It certainly has paid well the past few years...I'm not sure what type of law you did and where, but in my fly over state, new associate salaries skyrocketed the past few years. The pay is IMO the best thing about the job...I am certain I could not find another job that paid me remotely as much. I now pay several times more each year in income taxes than the total amount I made in the years I was working before law school (not complaining...the high taxes go with the high income).

I definitely hated the job the first decade or so. I found it became MUCH more enjoyable after becoming a partner and getting to the point where you are the one solely dealing with your clients and making decisions, not working for someone else's clients or another lawyer (and also no longer having to hit minimum billable requirements, though if anything I work even more now). I used to find 9 out of 10 days miserable, depressing, and stressful. Now I'd say only 1 out of 10 days is like that.

But I don't litigate.

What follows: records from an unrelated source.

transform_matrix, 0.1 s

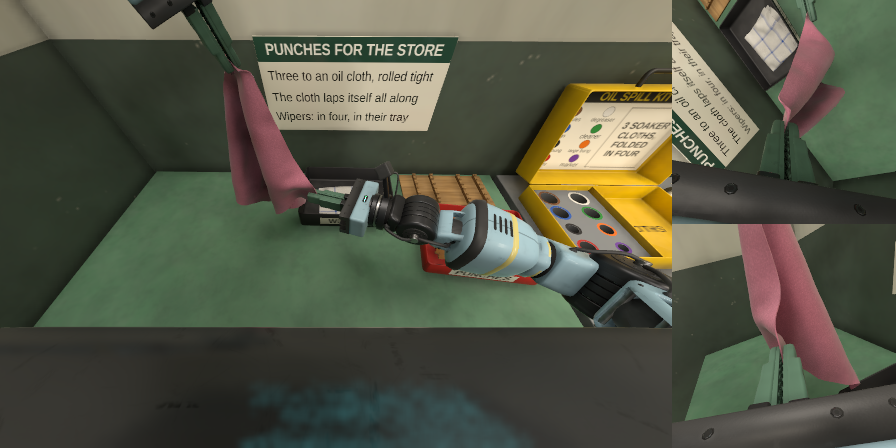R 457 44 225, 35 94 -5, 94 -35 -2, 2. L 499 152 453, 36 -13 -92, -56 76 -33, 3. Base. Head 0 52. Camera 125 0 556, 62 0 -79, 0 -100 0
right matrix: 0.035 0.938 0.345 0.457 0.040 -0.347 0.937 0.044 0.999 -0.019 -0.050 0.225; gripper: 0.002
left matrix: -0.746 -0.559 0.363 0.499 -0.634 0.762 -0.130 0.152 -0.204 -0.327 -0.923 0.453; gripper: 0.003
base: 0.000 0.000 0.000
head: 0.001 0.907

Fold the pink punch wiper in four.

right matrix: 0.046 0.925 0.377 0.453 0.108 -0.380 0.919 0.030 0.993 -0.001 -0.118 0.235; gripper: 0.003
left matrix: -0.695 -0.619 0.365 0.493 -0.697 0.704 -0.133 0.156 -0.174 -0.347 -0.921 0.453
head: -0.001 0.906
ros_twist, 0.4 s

I definitely don't understand the litigators...they seem to ENJOY constantly being in battle mode every day, where the battle is money and not physical. I mostly do deals, where no one is trying to destroy the other side, just possibly get one over on them, and matters often end with everyone saying "congratulations, break out the champagne", not whatever litigants say to each other at the end of a case. I think that makes a huge difference, because I'm not dealing with hostility every day.

You didn't mention what I think is the worst part (other than the obvious, which is having to track all of your time): that you often can't stand your clients. Ranging from reasons between that they're just idiots or jerks or unreasonable to that you think they are actually borderline criminals and cheats. And yet you have to be on their side regardless. I DO like some of my clients, but sadly I cant say it's a majority. And when they're insistent on doing the dumbest or most counter-productive thing ever, despite your advice, you have to do it anyway. And then you don't get to say "I told you so" when it ends up blowing up in their face exactly like you told them it would, be cause clients don't pay lawyers to tell them how dumb they are.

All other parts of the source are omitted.